Het idee van een botnet werd teruggewonnen in de tijd dat de meeste mensen nog steeds IRC gebruikten om via internet met elkaar te chatten. Duizenden computers die met virussen zijn geïnfecteerd, zouden de poorten van een server eenvoudigweg overstromen tot het punt waarop het ofwel geen aanvragen meer zou kunnen verwerken of het zou gewoon crashen.

In feite zijn veel (zo niet de meeste) DDoS-aanvallen op deze manier uitgevoerd en de meeste hackers gebruiken nog steeds een of andere vorm van dezelfde methode (bijvoorbeeld een aantal computers infecteren en ze vervolgens naar een aanval sturen). Ondanks botnets met een lange geschiedenis met personal computers, bestaat de moderne vorm uit CCTV-camera's, wasmachines en geavanceerde thuis- en zakelijke routers. Deze nieuwe apparaten vormen een nieuwe laag van het internet genaamd Internet of Things (IoT) en de kwetsbaarheden voorzien door mijn collega Sarah Li Cain in haar stuk hier zijn tot bloei gekomen.

Aanvallen uitgevoerd door CCTV-camera's

Een jaar nadat we de beveiligingskwetsuren in het IoT hadden behandeld, bespeurde ik een mogelijk voorbehoud in de domotica-trend die me ertoe bracht te schrijven over hoe dit het vooruitzicht van hacking nogal interessant zou kunnen maken. We gaan een punt in onze geschiedenis in waarin computers niet langer de dominante apparaten zijn die met internet zijn verbonden.

Omdat CCTV-camera's, routers, sensoren en zelfs verkeerslichten hun eigen IP-adressen beginnen te gebruiken, beginnen hackers dit als een mogelijk toevluchtsoord voor uitbuiting te zien. Door door deze verbonden wereld te manoeuvreren, kunnen ondeugende mensen ervoor kiezen om hele legers van niet-computationele apparaten op te roepen om hun biedingen uit te voeren, waardoor het potentieel van een DDoS-aanval groter wordt dan voorzienbare beperkingen.

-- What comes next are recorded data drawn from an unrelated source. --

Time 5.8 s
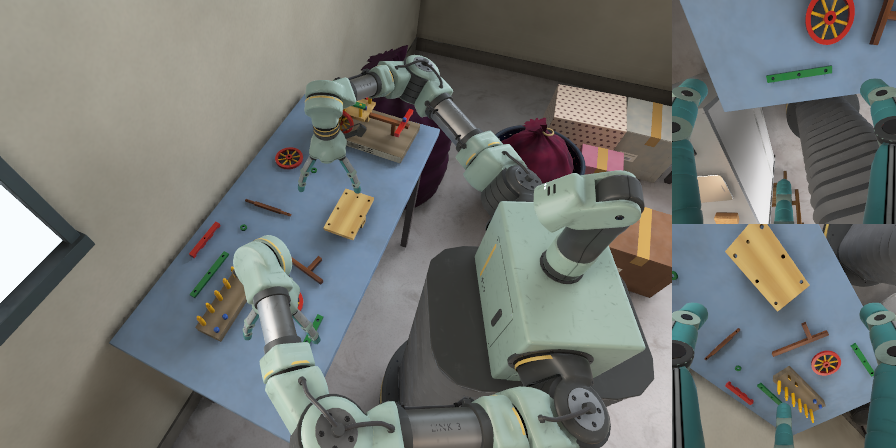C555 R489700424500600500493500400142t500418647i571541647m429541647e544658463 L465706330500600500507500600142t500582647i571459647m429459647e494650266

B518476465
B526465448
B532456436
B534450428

Een goed voorbeeld hiervan is de aanslag op 22 september 2016 tegen Brian Krabs, die klokt met 620 gigabit per seconde. Dergelijke tarieven kunnen het voor kleine datacenters moeilijk maken om boven DDoS-dreigingen uit te stijgen. De gastheer van Krabs werd gedwongen om diensten te laten vallen als gevolg van deze aanval.

Hoe het gebeurt

Hoewel het idee van het infecteren van een verkeerssignaal met een virus absurd is, is het niet helemaal onmogelijk. De meest waarschijnlijke manier waarop hackers deze apparaten gebruiken om servers aan te vallen, is door verbindingsverzoeken te vervalsen. Dit gebeurt door een bericht te sturen naar een apparaat dat het dwingt een verbindingsverzoek naar een bepaald IP-adres te verzenden. Als je dit op een lus doet, laat het apparaat alles vloeien wat je wilt. Door op deze manier aan te vallen, hoeft de hacker het arbeidsintensieve proces van het infecteren van het apparaat niet te doorlopen, waardoor het hele proces aantrekkelijker wordt voor luiere mensen.

het voorkomen

Het voorkomen van DDoS van IoT-verbonden apparaten is niet erg moeilijk, maar het gaat om deelname van firmware-ontwikkelaars. Door apparaten alleen te laten reageren op opdrachten die afkomstig zijn van een bepaald eindpunt, hebt u de mogelijkheid van een reflectieaanval al uitgeschakeld. Waar dit niet mogelijk is, kan spoofing worden voorkomen door apparaten zoveel mogelijk in een gesloten privé-netwerk te plaatsen, zodat buitenstaanders niet met hen kunnen communiceren. In het ergste geval kunnen apparaten worden geprogrammeerd om opdrachten te negeren van apparaten die deze 'spammen' (bijv. Het verzenden van een verbindingsopdracht die meer dan driemaal in één seconde duurt).

Hoe denk je dat we IoT-beveiliging tegen DDoS-aanvallen moeten benaderen? Vertel ons in een reactie!